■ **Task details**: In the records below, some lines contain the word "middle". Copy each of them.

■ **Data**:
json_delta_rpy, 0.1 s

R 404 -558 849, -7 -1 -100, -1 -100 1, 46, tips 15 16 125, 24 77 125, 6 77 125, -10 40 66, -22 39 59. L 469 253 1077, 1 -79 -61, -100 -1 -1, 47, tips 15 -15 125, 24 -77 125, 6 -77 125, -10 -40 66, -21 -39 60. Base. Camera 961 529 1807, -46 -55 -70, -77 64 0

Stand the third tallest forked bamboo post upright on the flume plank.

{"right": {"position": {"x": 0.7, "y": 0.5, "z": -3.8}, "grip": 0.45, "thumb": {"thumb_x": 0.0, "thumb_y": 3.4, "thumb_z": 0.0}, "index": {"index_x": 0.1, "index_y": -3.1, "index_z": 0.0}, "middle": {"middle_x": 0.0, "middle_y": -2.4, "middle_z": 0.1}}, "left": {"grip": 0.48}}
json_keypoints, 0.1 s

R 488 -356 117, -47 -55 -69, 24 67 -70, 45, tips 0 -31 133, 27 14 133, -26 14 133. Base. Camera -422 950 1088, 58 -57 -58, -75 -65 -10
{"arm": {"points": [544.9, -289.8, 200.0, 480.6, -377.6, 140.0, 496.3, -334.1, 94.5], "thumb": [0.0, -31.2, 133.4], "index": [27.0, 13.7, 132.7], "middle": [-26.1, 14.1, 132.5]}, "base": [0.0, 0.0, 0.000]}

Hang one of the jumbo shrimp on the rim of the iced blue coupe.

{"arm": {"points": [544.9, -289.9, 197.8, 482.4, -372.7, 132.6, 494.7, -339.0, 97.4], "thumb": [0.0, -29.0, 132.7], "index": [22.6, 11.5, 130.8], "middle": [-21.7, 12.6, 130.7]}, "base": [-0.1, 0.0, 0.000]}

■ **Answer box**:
{"right": {"position": {"x": 0.7, "y": 0.5, "z": -3.8}, "grip": 0.45, "thumb": {"thumb_x": 0.0, "thumb_y": 3.4, "thumb_z": 0.0}, "index": {"index_x": 0.1, "index_y": -3.1, "index_z": 0.0}, "middle": {"middle_x": 0.0, "middle_y": -2.4, "middle_z": 0.1}}, "left": {"grip": 0.48}}
{"arm": {"points": [544.9, -289.8, 200.0, 480.6, -377.6, 140.0, 496.3, -334.1, 94.5], "thumb": [0.0, -31.2, 133.4], "index": [27.0, 13.7, 132.7], "middle": [-26.1, 14.1, 132.5]}, "base": [0.0, 0.0, 0.000]}
{"arm": {"points": [544.9, -289.9, 197.8, 482.4, -372.7, 132.6, 494.7, -339.0, 97.4], "thumb": [0.0, -29.0, 132.7], "index": [22.6, 11.5, 130.8], "middle": [-21.7, 12.6, 130.7]}, "base": [-0.1, 0.0, 0.000]}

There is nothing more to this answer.